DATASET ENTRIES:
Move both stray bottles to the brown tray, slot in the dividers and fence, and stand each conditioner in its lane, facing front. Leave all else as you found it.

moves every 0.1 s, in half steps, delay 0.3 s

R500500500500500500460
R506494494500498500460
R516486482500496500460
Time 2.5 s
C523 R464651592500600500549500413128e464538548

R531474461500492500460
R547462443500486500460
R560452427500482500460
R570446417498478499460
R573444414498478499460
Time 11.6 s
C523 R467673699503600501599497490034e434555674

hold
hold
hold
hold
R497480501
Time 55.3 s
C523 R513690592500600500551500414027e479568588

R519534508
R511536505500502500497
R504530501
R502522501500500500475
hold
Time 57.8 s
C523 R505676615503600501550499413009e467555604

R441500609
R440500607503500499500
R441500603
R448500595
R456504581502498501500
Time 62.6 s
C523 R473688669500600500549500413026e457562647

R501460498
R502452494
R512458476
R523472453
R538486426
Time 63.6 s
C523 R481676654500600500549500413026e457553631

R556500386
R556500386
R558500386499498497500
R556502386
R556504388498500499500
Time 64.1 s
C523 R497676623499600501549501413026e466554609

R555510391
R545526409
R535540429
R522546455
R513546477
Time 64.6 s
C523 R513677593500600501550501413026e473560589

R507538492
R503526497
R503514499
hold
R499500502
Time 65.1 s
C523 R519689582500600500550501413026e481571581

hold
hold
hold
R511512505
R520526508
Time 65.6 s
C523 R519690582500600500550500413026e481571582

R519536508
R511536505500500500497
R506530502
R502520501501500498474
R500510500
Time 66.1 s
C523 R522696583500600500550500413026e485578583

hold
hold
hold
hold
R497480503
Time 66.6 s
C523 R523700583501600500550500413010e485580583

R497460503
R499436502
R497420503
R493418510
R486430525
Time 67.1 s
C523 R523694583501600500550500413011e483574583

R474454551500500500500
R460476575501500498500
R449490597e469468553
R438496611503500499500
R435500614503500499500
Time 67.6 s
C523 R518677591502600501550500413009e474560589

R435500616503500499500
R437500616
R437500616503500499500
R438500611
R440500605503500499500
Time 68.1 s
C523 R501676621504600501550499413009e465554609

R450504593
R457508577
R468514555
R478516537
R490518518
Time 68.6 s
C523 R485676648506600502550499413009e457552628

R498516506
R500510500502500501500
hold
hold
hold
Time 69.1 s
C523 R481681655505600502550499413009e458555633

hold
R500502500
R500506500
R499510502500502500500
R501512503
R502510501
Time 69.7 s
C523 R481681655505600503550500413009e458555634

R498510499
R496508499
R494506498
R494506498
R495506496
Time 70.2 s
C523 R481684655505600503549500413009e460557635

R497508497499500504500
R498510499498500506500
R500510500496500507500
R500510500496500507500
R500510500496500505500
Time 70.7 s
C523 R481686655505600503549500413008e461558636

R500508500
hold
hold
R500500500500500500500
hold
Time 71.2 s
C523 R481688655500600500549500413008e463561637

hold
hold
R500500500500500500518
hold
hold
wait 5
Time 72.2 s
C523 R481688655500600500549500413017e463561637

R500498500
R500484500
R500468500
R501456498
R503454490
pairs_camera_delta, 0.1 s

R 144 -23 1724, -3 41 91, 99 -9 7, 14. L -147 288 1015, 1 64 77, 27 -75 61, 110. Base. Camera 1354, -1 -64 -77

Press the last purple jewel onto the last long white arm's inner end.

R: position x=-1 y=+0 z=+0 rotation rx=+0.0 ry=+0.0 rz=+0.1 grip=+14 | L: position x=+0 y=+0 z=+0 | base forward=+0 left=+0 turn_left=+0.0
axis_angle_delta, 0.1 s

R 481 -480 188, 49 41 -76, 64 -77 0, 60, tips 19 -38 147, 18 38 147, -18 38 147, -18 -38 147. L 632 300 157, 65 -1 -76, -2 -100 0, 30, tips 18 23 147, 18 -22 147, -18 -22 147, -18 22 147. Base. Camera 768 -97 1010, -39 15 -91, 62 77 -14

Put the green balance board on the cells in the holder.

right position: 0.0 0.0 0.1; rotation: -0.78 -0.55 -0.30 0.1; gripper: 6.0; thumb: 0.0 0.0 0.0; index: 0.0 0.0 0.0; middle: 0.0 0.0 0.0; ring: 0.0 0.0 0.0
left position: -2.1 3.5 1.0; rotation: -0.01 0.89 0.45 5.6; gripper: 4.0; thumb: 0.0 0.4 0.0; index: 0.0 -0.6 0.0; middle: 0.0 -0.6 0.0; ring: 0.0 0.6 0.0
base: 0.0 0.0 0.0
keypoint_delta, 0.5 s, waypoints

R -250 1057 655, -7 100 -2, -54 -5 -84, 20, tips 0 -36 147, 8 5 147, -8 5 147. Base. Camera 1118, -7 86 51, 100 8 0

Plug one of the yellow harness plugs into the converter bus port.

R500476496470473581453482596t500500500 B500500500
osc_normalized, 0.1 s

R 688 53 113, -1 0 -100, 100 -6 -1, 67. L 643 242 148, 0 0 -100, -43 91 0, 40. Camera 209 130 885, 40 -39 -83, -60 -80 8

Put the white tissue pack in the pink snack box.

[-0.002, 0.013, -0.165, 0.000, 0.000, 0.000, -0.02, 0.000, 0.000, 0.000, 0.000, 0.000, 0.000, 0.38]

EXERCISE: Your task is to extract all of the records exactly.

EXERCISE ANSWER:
Move both stray bottles to the brown tray, slot in the dividers and fence, and stand each conditioner in its lane, facing front. Leave all else as you found it.

moves every 0.1 s, in half steps, delay 0.3 s

R500500500500500500460
R506494494500498500460
R516486482500496500460
Time 2.5 s
C523 R464651592500600500549500413128e464538548

R531474461500492500460
R547462443500486500460
R560452427500482500460
R570446417498478499460
R573444414498478499460
Time 11.6 s
C523 R467673699503600501599497490034e434555674

hold
hold
hold
hold
R497480501
Time 55.3 s
C523 R513690592500600500551500414027e479568588

R519534508
R511536505500502500497
R504530501
R502522501500500500475
hold
Time 57.8 s
C523 R505676615503600501550499413009e467555604

R441500609
R440500607503500499500
R441500603
R448500595
R456504581502498501500
Time 62.6 s
C523 R473688669500600500549500413026e457562647

R501460498
R502452494
R512458476
R523472453
R538486426
Time 63.6 s
C523 R481676654500600500549500413026e457553631

R556500386
R556500386
R558500386499498497500
R556502386
R556504388498500499500
Time 64.1 s
C523 R497676623499600501549501413026e466554609

R555510391
R545526409
R535540429
R522546455
R513546477
Time 64.6 s
C523 R513677593500600501550501413026e473560589

R507538492
R503526497
R503514499
hold
R499500502
Time 65.1 s
C523 R519689582500600500550501413026e481571581

hold
hold
hold
R511512505
R520526508
Time 65.6 s
C523 R519690582500600500550500413026e481571582

R519536508
R511536505500500500497
R506530502
R502520501501500498474
R500510500
Time 66.1 s
C523 R522696583500600500550500413026e485578583

hold
hold
hold
hold
R497480503
Time 66.6 s
C523 R523700583501600500550500413010e485580583

R497460503
R499436502
R497420503
R493418510
R486430525
Time 67.1 s
C523 R523694583501600500550500413011e483574583

R474454551500500500500
R460476575501500498500
R449490597e469468553
R438496611503500499500
R435500614503500499500
Time 67.6 s
C523 R518677591502600501550500413009e474560589

R435500616503500499500
R437500616
R437500616503500499500
R438500611
R440500605503500499500
Time 68.1 s
C523 R501676621504600501550499413009e465554609

R450504593
R457508577
R468514555
R478516537
R490518518
Time 68.6 s
C523 R485676648506600502550499413009e457552628

R498516506
R500510500502500501500
hold
hold
hold
Time 69.1 s
C523 R481681655505600502550499413009e458555633

hold
R500502500
R500506500
R499510502500502500500
R501512503
R502510501
Time 69.7 s
C523 R481681655505600503550500413009e458555634

R498510499
R496508499
R494506498
R494506498
R495506496
Time 70.2 s
C523 R481684655505600503549500413009e460557635

R497508497499500504500
R498510499498500506500
R500510500496500507500
R500510500496500507500
R500510500496500505500
Time 70.7 s
C523 R481686655505600503549500413008e461558636

R500508500
hold
hold
R500500500500500500500
hold
Time 71.2 s
C523 R481688655500600500549500413008e463561637

hold
hold
R500500500500500500518
hold
hold
wait 5
Time 72.2 s
C523 R481688655500600500549500413017e463561637

R500498500
R500484500
R500468500
R501456498
R503454490
pairs_camera_delta, 0.1 s

R 144 -23 1724, -3 41 91, 99 -9 7, 14. L -147 288 1015, 1 64 77, 27 -75 61, 110. Base. Camera 1354, -1 -64 -77

Press the last purple jewel onto the last long white arm's inner end.

R: position x=-1 y=+0 z=+0 rotation rx=+0.0 ry=+0.0 rz=+0.1 grip=+14 | L: position x=+0 y=+0 z=+0 | base forward=+0 left=+0 turn_left=+0.0
axis_angle_delta, 0.1 s

R 481 -480 188, 49 41 -76, 64 -77 0, 60, tips 19 -38 147, 18 38 147, -18 38 147, -18 -38 147. L 632 300 157, 65 -1 -76, -2 -100 0, 30, tips 18 23 147, 18 -22 147, -18 -22 147, -18 22 147. Base. Camera 768 -97 1010, -39 15 -91, 62 77 -14

Put the green balance board on the cells in the holder.

right position: 0.0 0.0 0.1; rotation: -0.78 -0.55 -0.30 0.1; gripper: 6.0; thumb: 0.0 0.0 0.0; index: 0.0 0.0 0.0; middle: 0.0 0.0 0.0; ring: 0.0 0.0 0.0
left position: -2.1 3.5 1.0; rotation: -0.01 0.89 0.45 5.6; gripper: 4.0; thumb: 0.0 0.4 0.0; index: 0.0 -0.6 0.0; middle: 0.0 -0.6 0.0; ring: 0.0 0.6 0.0
base: 0.0 0.0 0.0
keypoint_delta, 0.5 s, waypoints

R -250 1057 655, -7 100 -2, -54 -5 -84, 20, tips 0 -36 147, 8 5 147, -8 5 147. Base. Camera 1118, -7 86 51, 100 8 0

Plug one of the yellow harness plugs into the converter bus port.

R500476496470473581453482596t500500500 B500500500
osc_normalized, 0.1 s

R 688 53 113, -1 0 -100, 100 -6 -1, 67. L 643 242 148, 0 0 -100, -43 91 0, 40. Camera 209 130 885, 40 -39 -83, -60 -80 8

Put the white tissue pack in the pink snack box.

[-0.002, 0.013, -0.165, 0.000, 0.000, 0.000, -0.02, 0.000, 0.000, 0.000, 0.000, 0.000, 0.000, 0.38]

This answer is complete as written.